- Genre: Detective Drama
- Based on: Real events
- Written by: Yuliya Shunto Aleksey Sashin
- Directed by: David Tkebuchava
- Starring: Sergey Marin Alexander Samoylenko Sergey Chirkov Zoya Berber
- Composer: Igor Babayev
- Country of origin: Russia
- Original language: Russian
- No. of seasons: 2
- No. of episodes: 20

Production
- Executive producers: Suzanna Muazen Irina Bark
- Producers: Timur Weinstein Vadim Ostrovsky Anna Olshevskaya
- Cinematography: Oleg Topoev
- Production company: Amedia Production

Original release
- Network: NTV
- Release: 31 May 2021 – 10 October 2025

= Murderous Fervour =

Murderous Fervour (Душегубы) is a Russian detective drama television series directed by David Tkebuchava and produced by Amedia Production.

The series stars Sergey Marin, Alexander Samoylenko, Sergey Chirkov, and Zoya Berber. It is based on real events and depicts the investigation and capture of Soviet serial killer Gennady Mikhasevich, who murdered women in the Byelorussian SSR between 1971 and 1985.

The series premiered on NTV from 31 May to 4 June 2021 and received positive critical reception, particularly for its screenplay.
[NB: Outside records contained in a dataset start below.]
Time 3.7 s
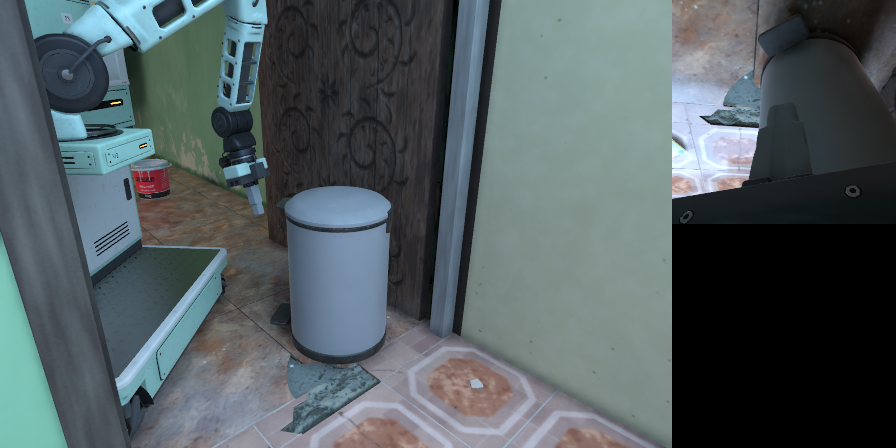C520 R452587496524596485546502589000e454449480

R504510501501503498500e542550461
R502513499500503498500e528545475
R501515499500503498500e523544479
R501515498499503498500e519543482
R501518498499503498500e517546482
A sequel series, Dusheguby 2 (also known as Dusheguby: 1989), premiered on 6 October 2025.

== Plot ==

=== Season 1 ===
The story is set in 1984. Senior investigator Leonid Ipatyev of the Prosecutor General's Office of the Byelorussian SSR is sent from Minsk to Vitebsk to assist in the investigation of a missing traffic police inspector. Instead, investigators discover the body of a young woman who had been raped and strangled.
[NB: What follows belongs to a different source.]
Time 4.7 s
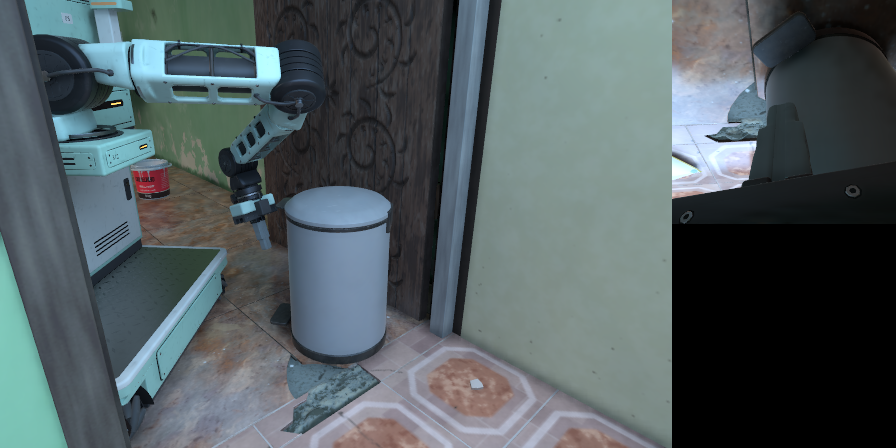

Ipatyev uncovers that over the previous 14 years, 36 similar murders occurred in the Vitebsk region, all closed by the same investigator, Mikhail Shakhnovich. Challenging established practices, Ipatyev proposes the existence of a serial killer and pushes to reopen the cases. Despite resistance from corrupt officials, the true killer is identified, wrongful convictions are overturned, and those responsible for judicial misconduct are punished.

=== Season 2 ===
In 1984, Nikolai Samoylov murders a woman at a private party and escapes. Moscow investigator Maksim Kovalsky tracks him down and proves he is responsible for seven murders.

By 1989, Samoylov is held in a psychiatric hospital and examined at the Serbsky Institute in Moscow. During a transfer, he escapes, and a new murder occurs near Moscow. Ipatyev and Kovalsky must determine whether Samoylov has resumed killing or if a new murderer is at large.

== Cast ==
- Sergey Marin — Leonid Ipatyev
- Zoya Berber — Olga Aksyonova
- Alexander Samoylenko — Mikhail Shakhnovich
- Sergey Chirkov — Yuri Mandrik
- Sofya Sinitsyna — Asya Kruglova
- Yuri Tuzov — Prosecutor Krivitsky
- Vasily Mishchenko — Ales Vasilevich
- Yuri Nazarov — Ipatyev's father
- Tatyana Rasskazova — Antonina Pavlovna
- Vladislav Vetrov — Kirichenkov

== Production ==
The series was shot in Serpukhov.

== Release and reception ==
On 12 April 2021, NTV sold international broadcasting rights to the French distributor Ampersand Fiction.

The series was an audience success. Critics praised it as a classic Soviet-era retro detective drama, noting its restrained style and strong writing.